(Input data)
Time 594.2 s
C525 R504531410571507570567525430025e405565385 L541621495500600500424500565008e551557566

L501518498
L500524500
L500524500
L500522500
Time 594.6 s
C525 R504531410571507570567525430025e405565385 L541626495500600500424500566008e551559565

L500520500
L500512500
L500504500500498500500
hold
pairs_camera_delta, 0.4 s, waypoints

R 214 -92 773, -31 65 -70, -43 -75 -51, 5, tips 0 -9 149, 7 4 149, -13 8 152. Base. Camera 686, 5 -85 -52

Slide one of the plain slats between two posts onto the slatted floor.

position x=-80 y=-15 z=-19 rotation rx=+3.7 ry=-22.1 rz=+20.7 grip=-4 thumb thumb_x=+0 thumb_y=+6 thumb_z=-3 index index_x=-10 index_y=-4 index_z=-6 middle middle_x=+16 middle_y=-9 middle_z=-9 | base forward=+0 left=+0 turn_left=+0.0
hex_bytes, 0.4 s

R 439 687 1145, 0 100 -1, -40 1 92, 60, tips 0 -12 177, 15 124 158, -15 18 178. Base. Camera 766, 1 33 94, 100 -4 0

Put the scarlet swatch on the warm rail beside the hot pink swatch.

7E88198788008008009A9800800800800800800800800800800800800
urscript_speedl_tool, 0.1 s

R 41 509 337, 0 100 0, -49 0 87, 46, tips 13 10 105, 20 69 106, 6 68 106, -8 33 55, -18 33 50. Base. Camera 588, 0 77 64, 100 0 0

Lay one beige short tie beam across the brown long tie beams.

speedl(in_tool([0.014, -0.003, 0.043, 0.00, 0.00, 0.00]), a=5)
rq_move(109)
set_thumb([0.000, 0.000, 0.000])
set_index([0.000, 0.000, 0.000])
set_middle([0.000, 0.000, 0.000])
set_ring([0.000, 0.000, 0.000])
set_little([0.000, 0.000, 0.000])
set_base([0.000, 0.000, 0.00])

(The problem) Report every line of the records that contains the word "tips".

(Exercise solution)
R 214 -92 773, -31 65 -70, -43 -75 -51, 5, tips 0 -9 149, 7 4 149, -13 8 152. Base. Camera 686, 5 -85 -52
R 439 687 1145, 0 100 -1, -40 1 92, 60, tips 0 -12 177, 15 124 158, -15 18 178. Base. Camera 766, 1 33 94, 100 -4 0
R 41 509 337, 0 100 0, -49 0 87, 46, tips 13 10 105, 20 69 106, 6 68 106, -8 33 55, -18 33 50. Base. Camera 588, 0 77 64, 100 0 0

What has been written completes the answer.